Note: This is from contributor B.H. who regularly shares her stories as she’s gone through her son’s addiction and recovery journey.
The Importance of Self-Care when Your Child is Addicted
What's In This Article?
As a mom, like many moms, I have always wanted my son to be safe. Being in complete control of his life was simple when he was young. But as he grew older and became an adult, it was heart-wrenching to see him deteriorate right before my eyes. When he came home from college and told me he was addicted to drugs, he looked disheveled, thin, and severely unhealthy. All of those years in my memory of keeping him healthy and secure flashed before my eyes as I talked with him and listened to his sadness and desperation. I will never forget that evening, as well as the days after.
Self-Help…Helped
Once he entered rehab, I remember attending a class on addiction. I remember the instructor telling us, “Do something for you. Get a manicure, a new hairstyle, go out to dinner with a loved one, take a day off work, or anything else to make yourself feel good about you.”
I thought to myself, “How in the hell can I feel better? My life feels like it is over.”

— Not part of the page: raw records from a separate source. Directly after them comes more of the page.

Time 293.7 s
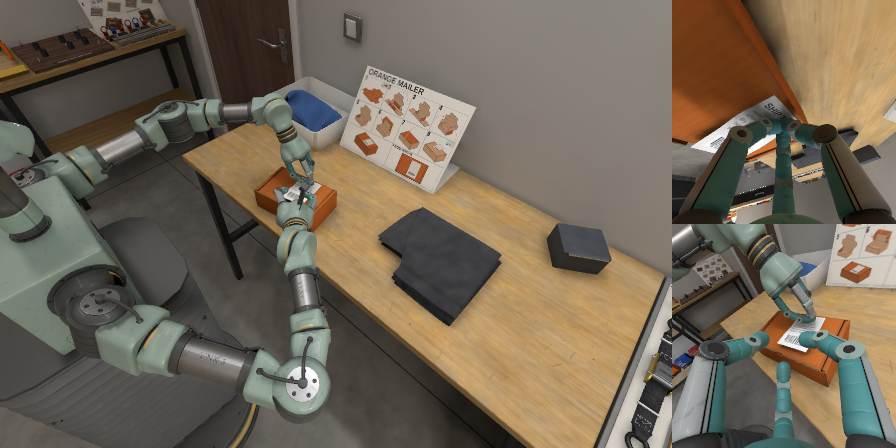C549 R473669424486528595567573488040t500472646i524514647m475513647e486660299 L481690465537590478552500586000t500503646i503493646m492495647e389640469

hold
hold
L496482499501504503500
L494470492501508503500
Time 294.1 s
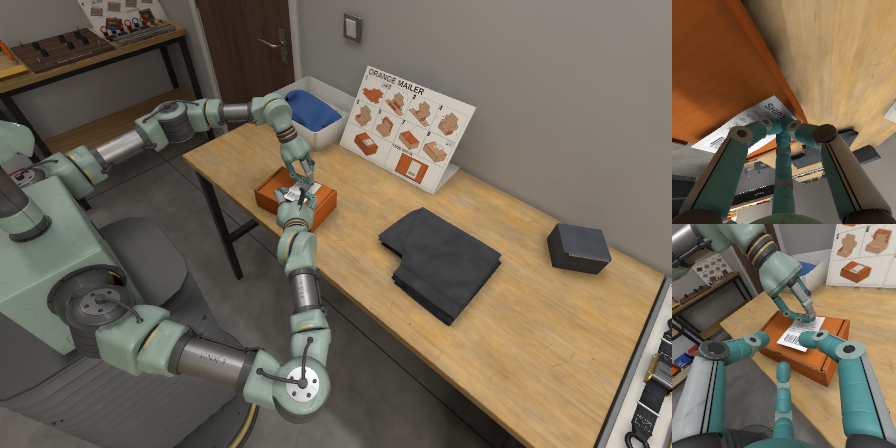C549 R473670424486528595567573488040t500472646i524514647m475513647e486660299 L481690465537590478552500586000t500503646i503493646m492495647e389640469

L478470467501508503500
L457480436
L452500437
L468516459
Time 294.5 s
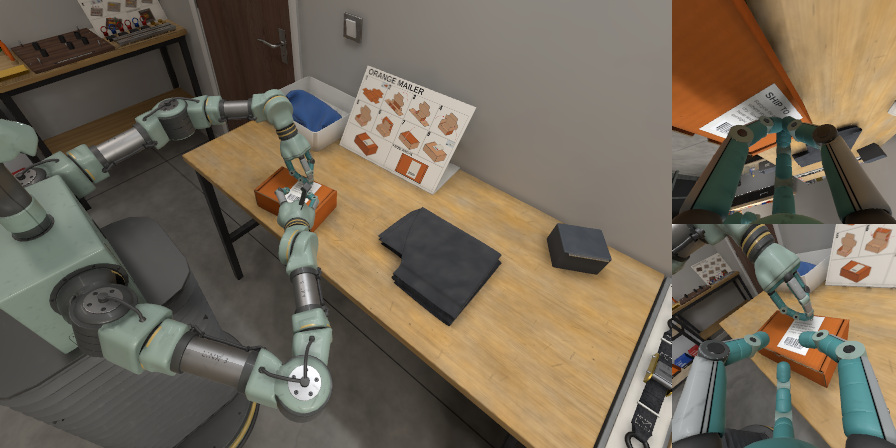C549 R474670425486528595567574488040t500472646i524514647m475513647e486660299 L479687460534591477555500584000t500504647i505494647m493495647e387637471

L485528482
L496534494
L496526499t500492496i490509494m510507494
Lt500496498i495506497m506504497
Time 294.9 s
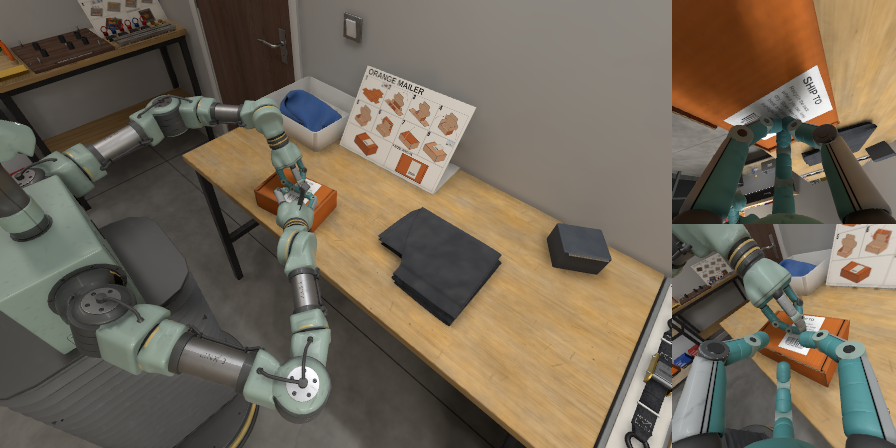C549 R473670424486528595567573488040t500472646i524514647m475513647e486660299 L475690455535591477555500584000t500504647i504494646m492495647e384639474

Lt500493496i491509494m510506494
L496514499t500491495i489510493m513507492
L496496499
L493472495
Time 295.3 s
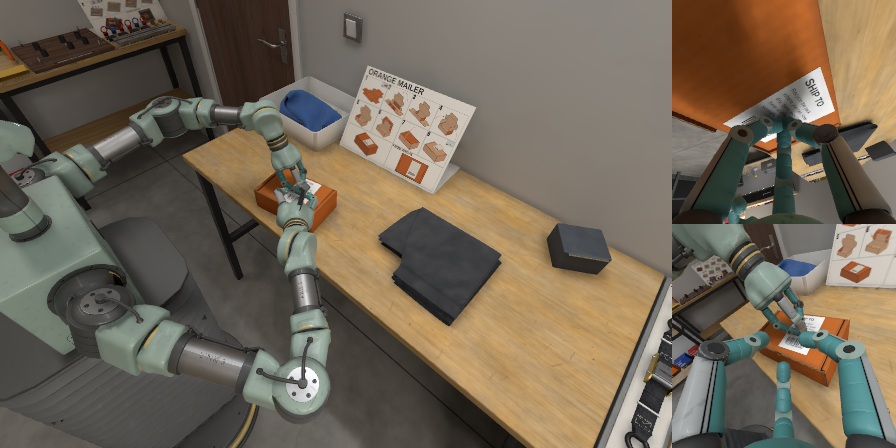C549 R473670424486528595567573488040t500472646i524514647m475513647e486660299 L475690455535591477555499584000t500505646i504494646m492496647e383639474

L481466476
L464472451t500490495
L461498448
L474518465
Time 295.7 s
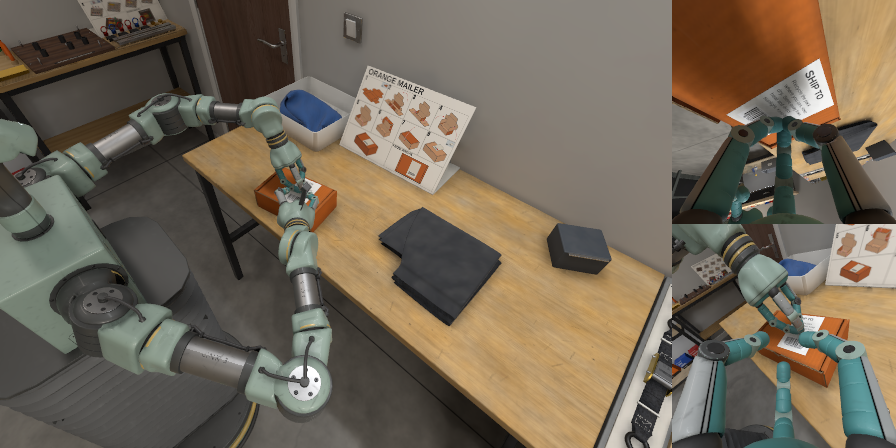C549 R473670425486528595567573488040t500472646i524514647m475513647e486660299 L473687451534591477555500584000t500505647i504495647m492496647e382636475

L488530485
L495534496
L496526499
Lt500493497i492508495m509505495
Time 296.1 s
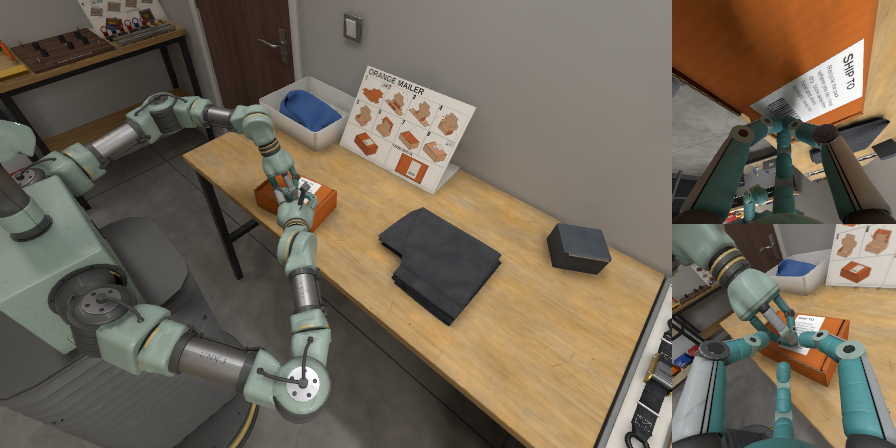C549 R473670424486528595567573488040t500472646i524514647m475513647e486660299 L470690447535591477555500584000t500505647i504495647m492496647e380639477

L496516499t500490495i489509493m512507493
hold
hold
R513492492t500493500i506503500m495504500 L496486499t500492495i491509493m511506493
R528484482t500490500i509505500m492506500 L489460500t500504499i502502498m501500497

After a few weeks of my son being in an amazing rehab facility, I could see that he was starting to change for the better. The physical symptoms of withdrawal were over, and even though he was still dealing with intense psychological effects, I knew that he was headed in the right direction. My husband, my son’s stepfather, gave me a gift certificate to get a manicure (he listened!) and let me sleep and rest as much as I wanted. I was going through a bit of depression before I started Nar Anon and counseling, and when I wasn’t working…I just wanted to sleep. To me, sleeping and being to myself was my form of self-help until I found a counselor and Nar Anon. Taking time to go buy a latte and go to meetings also helped a lot. My self-help looked to be centered on my son’s addiction, but the meetings focused on me, and they were beneficial and made me actually smile again.
It May Take Time…
Self-care when your addicted child is either in active addiction, rehab, or recovery is essential. It took months to see the light and understand that his life was not my life. And those months drug me through the mud. It affected my job, leaving me unable to focus, and it affected my whole being. Who was I? I was the mother of a drug addict, rather than being me. I was a victim of his drug addiction, and I consistently and irrevocably connected it with me. I was going down with him. When he called me from rehab telling me how miserable he was, I became miserable.
It is important to understand that your child’s decisions are not yours. You do not own them by any means. It takes time to get to the point of putting your hand up and saying, “Not my problem!” It takes time to understand that no matter how much you do, no matter how much love you give, that it will not change a thing. It is a battle that you will not win, no matter what you do.
Why Self-Care is Crucial
When self-care is ignored, consequences occur. Don’t feel like taking a shower for a few days? Well, others will notice. Stressed out and anxious all the time? Be ready to get sick. Isolating your friends and the ones who love you? They will be affected and confused. Calling in sick to work? Your job and livelihood will suffer. You have to take care of yourself in order to live a successful life. Even if you don’t want to get up out of bed and get started on your day, you have to do it or you will feel worse. Choosing to live a healthy life for yourself will open up that door to happiness and well-being in all areas of your life. No matter how difficult times may seem, you do have a life to live, and you do have responsibilities. Letting everything go because your child is going through a rough time only affects you and the ones that love you the most.
Once you realize that your young-adult’s choices are not about you, but about the child, you will feel the weight come off of your shoulders. Understand that no matter how much you worry, enable, do-for, love, love even more, and suffer inside…your child is going to do what he wants to do. It doesn’t matter. So start thinking for yourself and begin the healing. Yes, it is okay to break down and cry, but then be sure to get back up and move forward. It is a process, and it does take time, but once it clicks you will see that your life is pretty amazing and worth really living.